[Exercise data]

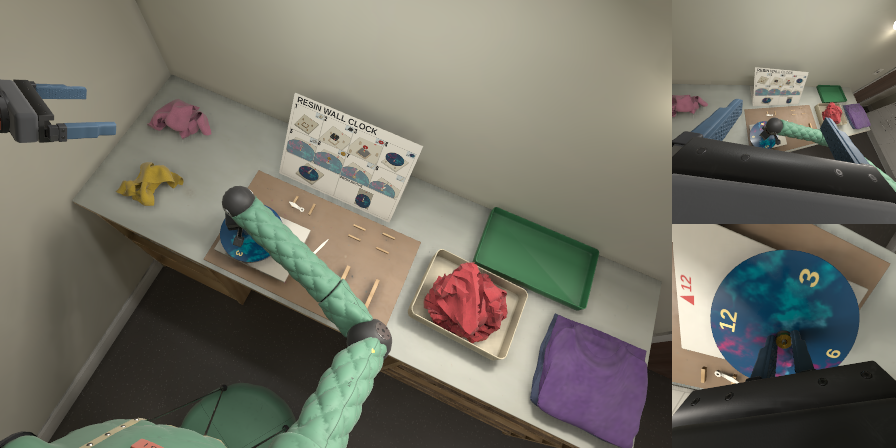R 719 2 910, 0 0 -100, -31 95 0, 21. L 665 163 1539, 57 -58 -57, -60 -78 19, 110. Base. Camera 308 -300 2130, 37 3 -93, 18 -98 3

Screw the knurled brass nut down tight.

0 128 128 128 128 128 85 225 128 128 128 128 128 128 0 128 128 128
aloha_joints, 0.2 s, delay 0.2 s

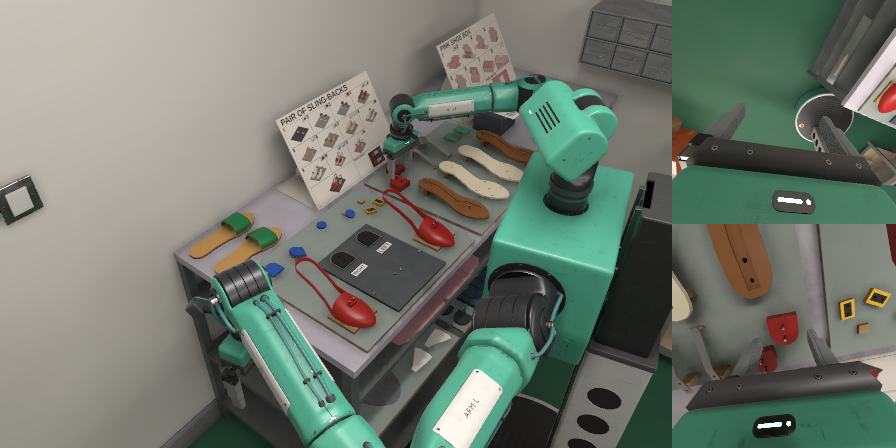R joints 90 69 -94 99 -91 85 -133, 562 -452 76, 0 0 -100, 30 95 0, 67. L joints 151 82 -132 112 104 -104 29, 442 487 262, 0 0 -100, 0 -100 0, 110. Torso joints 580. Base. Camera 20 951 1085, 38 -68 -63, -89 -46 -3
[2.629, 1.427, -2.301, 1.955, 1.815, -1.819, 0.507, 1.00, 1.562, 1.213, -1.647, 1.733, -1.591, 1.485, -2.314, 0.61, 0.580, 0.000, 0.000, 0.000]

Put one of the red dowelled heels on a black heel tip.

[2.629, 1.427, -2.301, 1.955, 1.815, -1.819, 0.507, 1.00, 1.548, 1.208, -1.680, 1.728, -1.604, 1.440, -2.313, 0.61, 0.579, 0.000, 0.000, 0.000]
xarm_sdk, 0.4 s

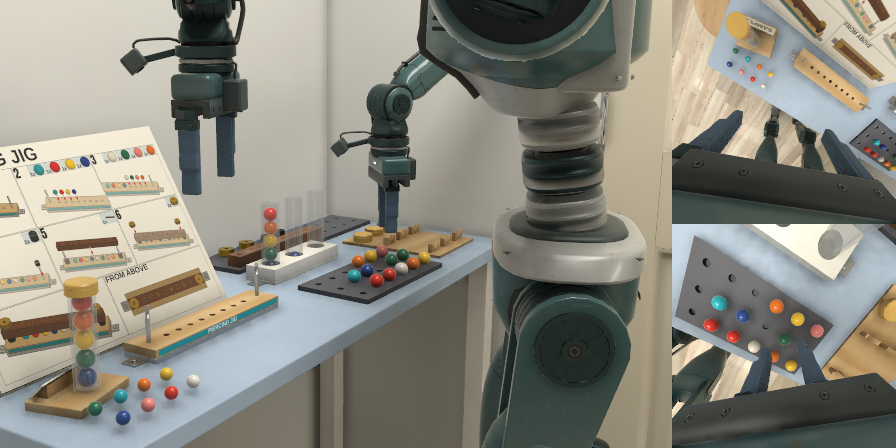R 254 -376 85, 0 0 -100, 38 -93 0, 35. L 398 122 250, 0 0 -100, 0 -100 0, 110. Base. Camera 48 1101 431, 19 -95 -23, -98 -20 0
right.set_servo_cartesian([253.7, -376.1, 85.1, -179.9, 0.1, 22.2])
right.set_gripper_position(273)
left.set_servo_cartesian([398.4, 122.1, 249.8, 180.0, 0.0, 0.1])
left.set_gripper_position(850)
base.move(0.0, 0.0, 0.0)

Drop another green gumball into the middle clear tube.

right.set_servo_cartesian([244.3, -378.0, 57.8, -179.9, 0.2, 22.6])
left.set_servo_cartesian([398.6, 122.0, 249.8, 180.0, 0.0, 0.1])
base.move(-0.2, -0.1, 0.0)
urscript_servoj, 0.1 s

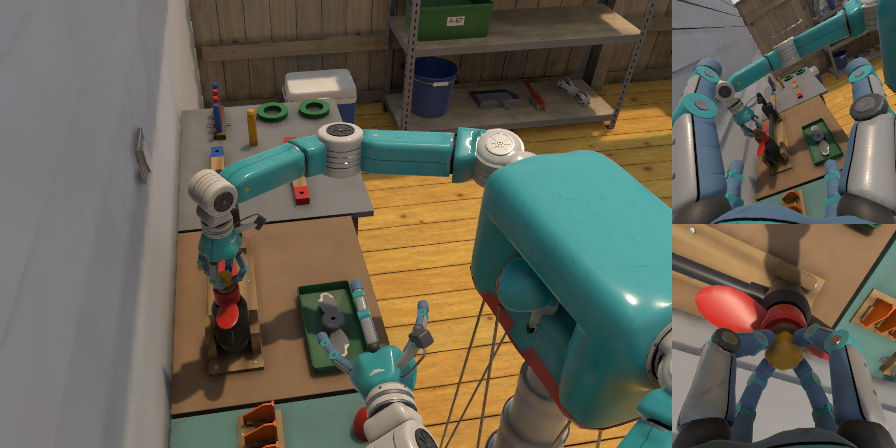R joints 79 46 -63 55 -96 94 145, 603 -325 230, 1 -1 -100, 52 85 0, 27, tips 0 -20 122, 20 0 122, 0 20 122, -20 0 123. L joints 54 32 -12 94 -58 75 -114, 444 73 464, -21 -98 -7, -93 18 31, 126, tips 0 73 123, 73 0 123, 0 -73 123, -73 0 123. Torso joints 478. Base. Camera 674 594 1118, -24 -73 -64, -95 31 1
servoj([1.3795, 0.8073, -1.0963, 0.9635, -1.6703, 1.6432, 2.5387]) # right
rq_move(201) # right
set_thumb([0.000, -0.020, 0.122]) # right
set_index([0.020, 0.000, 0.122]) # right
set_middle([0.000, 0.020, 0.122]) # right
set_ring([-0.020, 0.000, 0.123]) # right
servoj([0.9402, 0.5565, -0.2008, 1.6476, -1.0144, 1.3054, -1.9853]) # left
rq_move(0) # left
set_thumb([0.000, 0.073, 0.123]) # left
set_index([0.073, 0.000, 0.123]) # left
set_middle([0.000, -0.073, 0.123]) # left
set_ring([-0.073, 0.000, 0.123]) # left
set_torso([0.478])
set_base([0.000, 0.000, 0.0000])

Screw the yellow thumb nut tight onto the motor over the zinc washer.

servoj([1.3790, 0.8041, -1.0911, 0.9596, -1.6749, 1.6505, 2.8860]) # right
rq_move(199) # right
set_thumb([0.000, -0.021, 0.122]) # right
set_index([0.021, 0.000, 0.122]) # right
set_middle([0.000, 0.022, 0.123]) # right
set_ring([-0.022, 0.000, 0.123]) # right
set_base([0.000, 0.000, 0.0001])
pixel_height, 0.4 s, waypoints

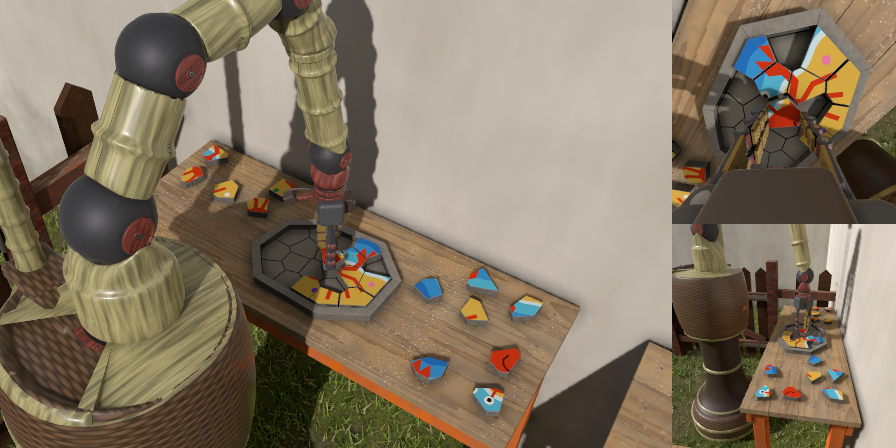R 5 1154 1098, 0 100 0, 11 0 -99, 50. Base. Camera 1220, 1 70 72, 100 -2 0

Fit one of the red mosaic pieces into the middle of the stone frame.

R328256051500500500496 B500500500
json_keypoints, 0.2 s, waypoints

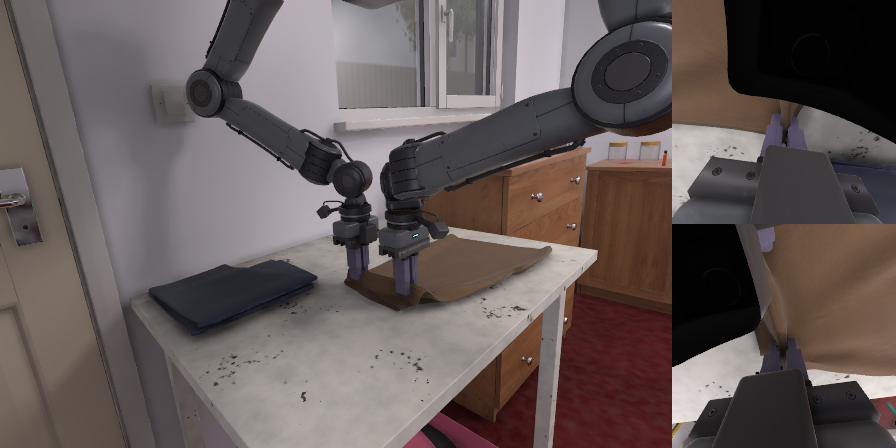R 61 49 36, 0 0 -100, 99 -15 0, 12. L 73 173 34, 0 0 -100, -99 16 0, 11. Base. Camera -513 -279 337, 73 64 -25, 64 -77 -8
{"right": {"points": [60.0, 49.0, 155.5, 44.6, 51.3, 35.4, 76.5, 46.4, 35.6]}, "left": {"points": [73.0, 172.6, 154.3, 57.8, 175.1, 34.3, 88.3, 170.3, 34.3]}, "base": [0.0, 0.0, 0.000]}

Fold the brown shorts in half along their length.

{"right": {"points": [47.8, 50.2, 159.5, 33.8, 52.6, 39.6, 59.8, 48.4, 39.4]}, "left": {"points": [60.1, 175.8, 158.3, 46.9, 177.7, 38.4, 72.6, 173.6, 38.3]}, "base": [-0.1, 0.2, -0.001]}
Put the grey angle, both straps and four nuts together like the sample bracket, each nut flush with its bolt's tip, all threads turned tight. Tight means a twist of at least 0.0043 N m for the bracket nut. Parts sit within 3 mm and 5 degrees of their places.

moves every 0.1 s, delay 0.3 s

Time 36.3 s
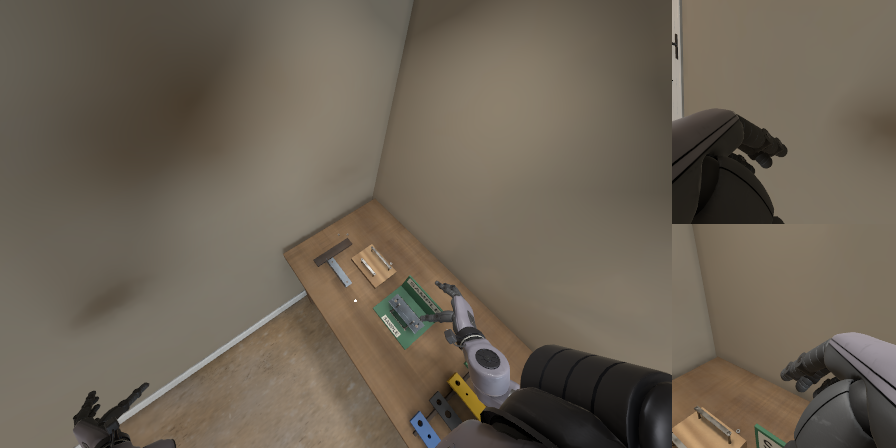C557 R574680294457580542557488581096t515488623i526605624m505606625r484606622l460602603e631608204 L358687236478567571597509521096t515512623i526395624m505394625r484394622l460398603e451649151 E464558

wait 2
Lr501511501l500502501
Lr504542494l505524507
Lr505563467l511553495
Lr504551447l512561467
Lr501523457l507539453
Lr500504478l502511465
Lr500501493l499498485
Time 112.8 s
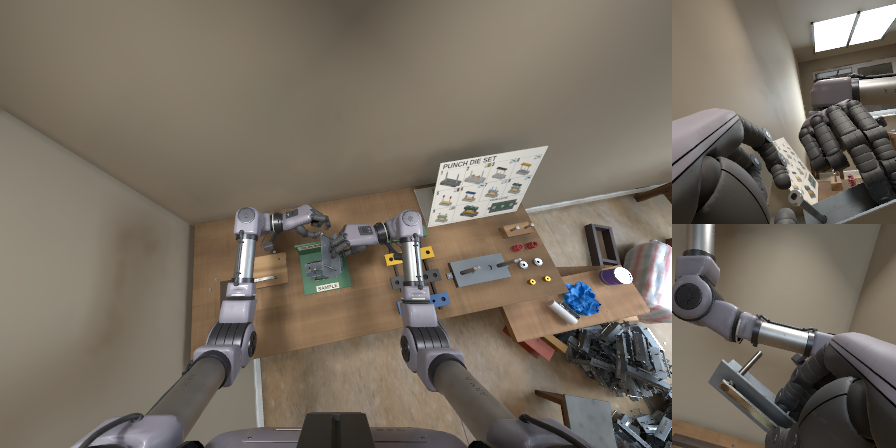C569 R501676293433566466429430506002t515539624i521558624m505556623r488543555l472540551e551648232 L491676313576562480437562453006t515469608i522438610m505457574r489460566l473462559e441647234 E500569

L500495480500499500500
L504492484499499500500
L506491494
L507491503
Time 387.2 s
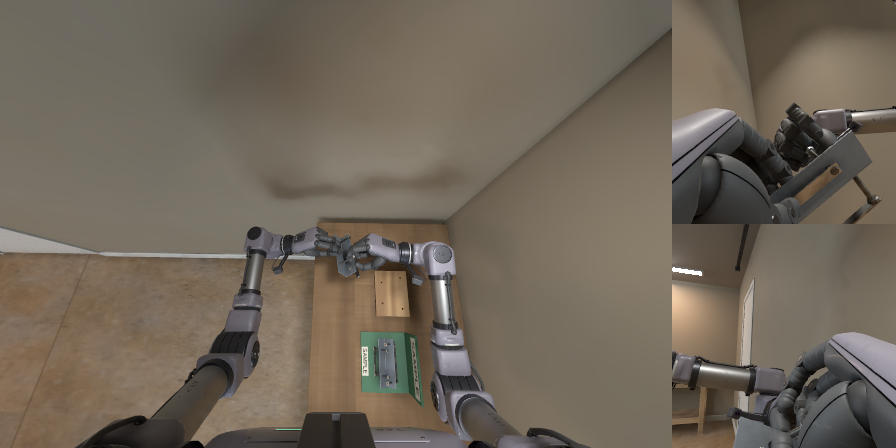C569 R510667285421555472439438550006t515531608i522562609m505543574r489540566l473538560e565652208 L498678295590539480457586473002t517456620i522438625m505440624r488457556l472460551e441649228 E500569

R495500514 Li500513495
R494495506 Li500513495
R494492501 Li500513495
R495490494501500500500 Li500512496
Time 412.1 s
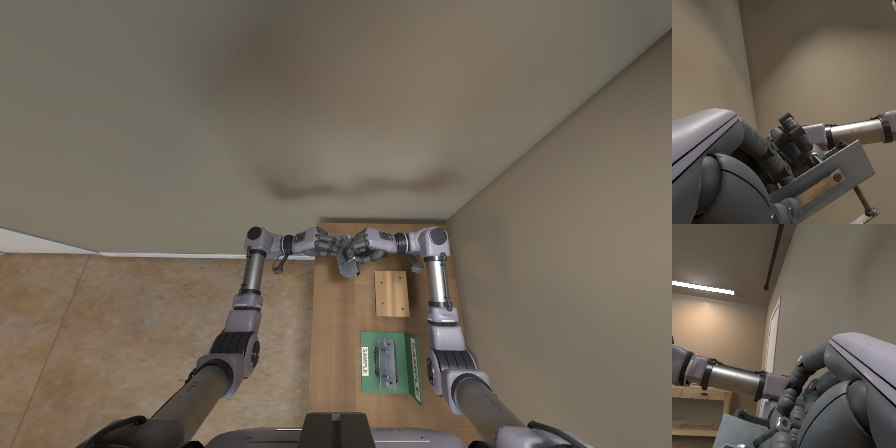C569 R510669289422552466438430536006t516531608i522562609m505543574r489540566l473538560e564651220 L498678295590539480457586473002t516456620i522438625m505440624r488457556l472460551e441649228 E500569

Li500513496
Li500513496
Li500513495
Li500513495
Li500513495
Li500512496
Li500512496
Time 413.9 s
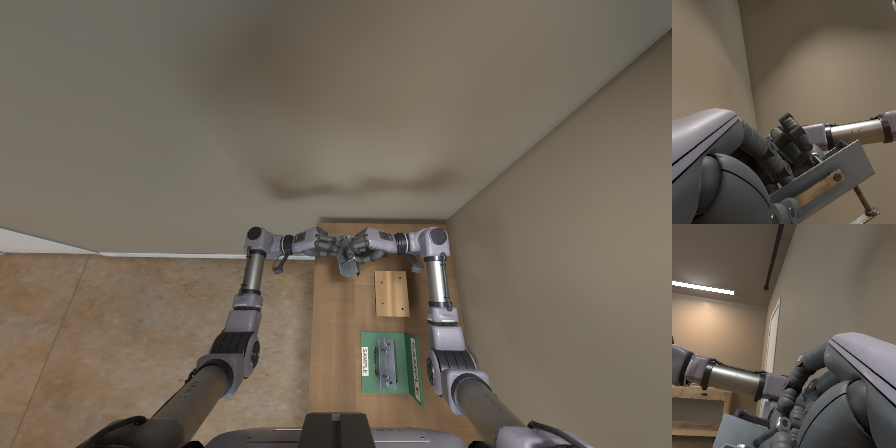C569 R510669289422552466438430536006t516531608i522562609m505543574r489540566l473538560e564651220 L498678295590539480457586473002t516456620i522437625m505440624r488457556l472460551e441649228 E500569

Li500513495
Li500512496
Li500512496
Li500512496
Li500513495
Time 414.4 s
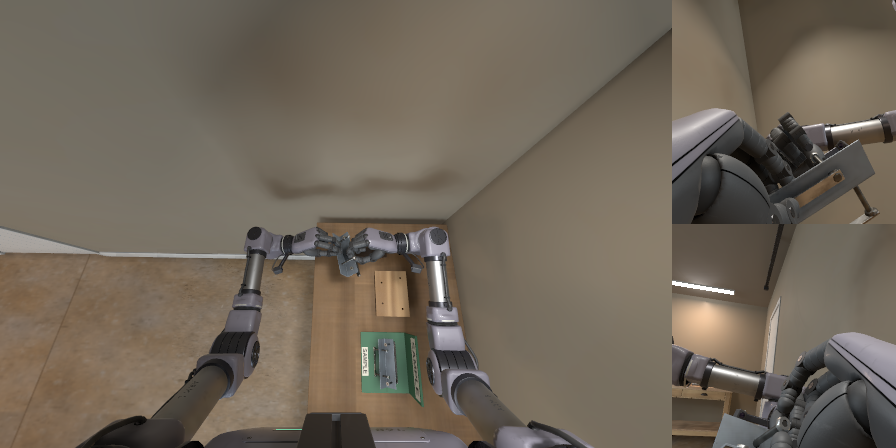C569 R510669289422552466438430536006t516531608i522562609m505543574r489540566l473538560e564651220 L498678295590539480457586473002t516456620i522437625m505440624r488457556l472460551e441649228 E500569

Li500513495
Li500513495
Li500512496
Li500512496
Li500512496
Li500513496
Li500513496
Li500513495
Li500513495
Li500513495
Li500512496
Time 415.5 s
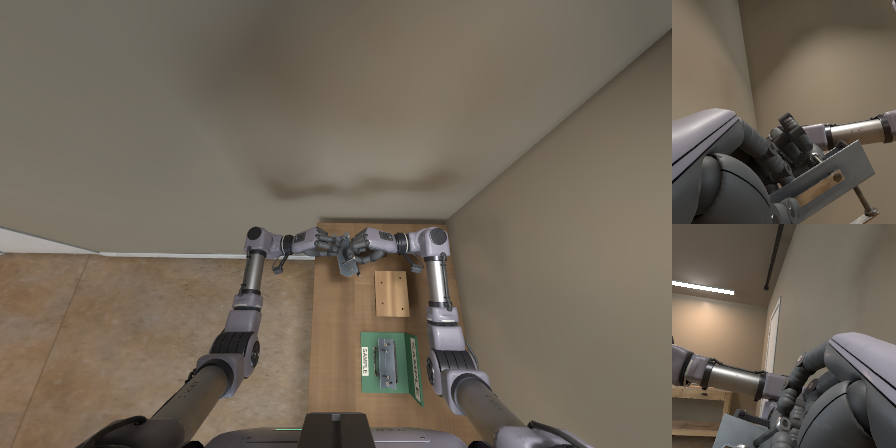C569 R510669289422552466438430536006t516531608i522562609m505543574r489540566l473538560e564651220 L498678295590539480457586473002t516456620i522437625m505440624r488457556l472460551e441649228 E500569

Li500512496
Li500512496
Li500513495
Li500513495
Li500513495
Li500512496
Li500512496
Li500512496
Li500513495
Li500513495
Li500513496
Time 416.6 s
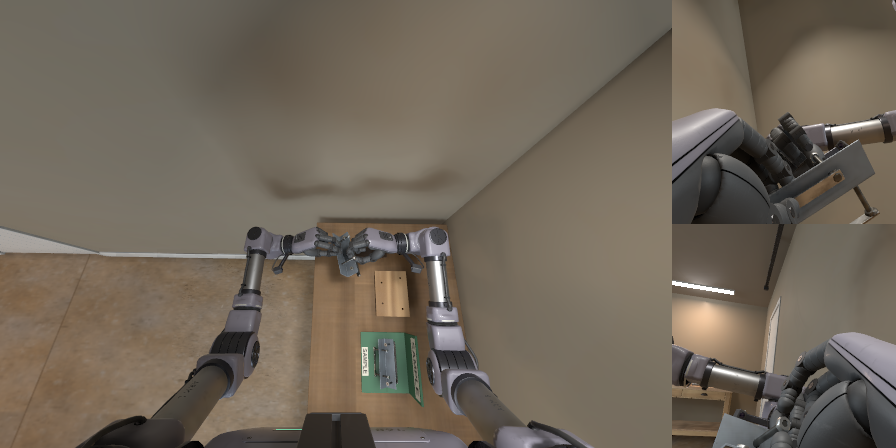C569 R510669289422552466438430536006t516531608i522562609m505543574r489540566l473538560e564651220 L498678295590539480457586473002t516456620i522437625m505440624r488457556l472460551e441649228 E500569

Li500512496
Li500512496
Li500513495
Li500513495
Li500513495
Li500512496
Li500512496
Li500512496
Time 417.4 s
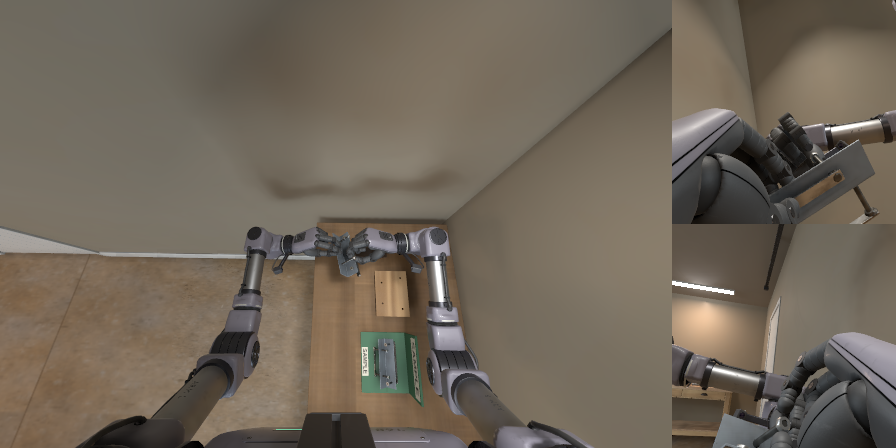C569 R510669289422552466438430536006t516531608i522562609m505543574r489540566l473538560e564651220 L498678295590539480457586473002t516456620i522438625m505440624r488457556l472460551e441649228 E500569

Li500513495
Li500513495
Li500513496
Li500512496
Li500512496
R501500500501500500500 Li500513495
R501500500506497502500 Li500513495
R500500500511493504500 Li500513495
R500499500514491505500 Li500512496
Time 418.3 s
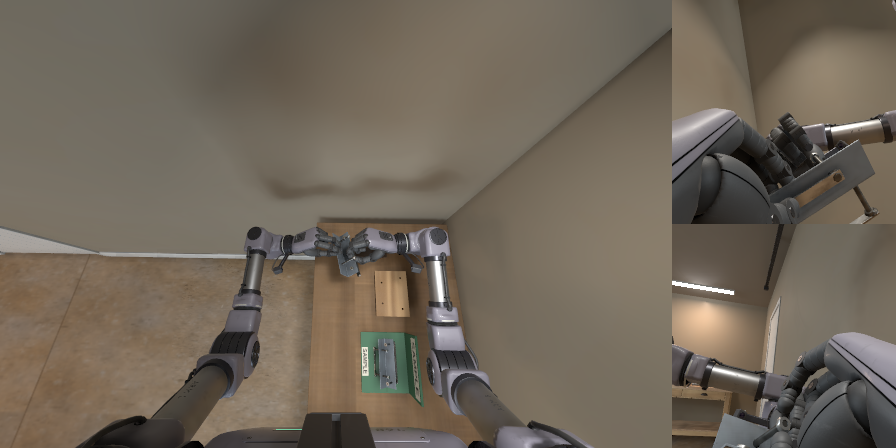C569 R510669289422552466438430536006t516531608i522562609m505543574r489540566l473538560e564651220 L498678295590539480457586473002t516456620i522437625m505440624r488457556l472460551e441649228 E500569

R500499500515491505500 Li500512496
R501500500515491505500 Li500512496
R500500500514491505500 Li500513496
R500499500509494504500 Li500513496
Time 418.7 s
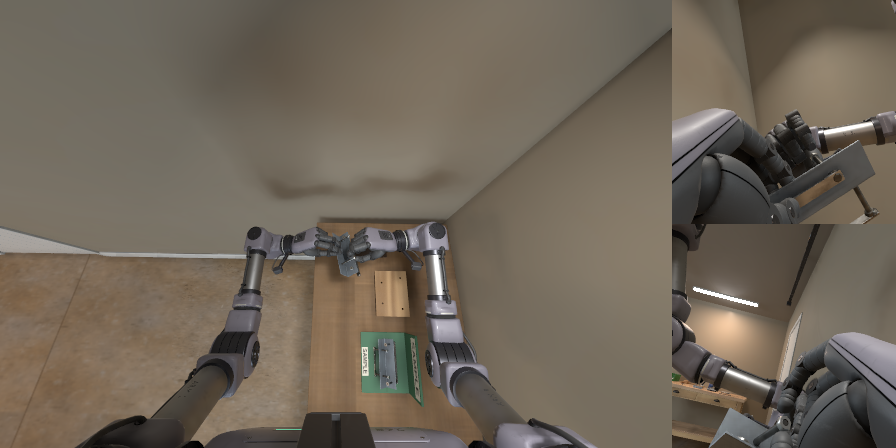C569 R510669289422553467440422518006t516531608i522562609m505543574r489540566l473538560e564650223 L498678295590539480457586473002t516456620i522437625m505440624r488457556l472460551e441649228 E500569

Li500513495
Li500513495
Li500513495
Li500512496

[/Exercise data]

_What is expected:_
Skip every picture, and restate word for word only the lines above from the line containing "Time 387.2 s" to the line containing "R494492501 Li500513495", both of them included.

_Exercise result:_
Time 387.2 s
C569 R510667285421555472439438550006t515531608i522562609m505543574r489540566l473538560e565652208 L498678295590539480457586473002t517456620i522438625m505440624r488457556l472460551e441649228 E500569

R495500514 Li500513495
R494495506 Li500513495
R494492501 Li500513495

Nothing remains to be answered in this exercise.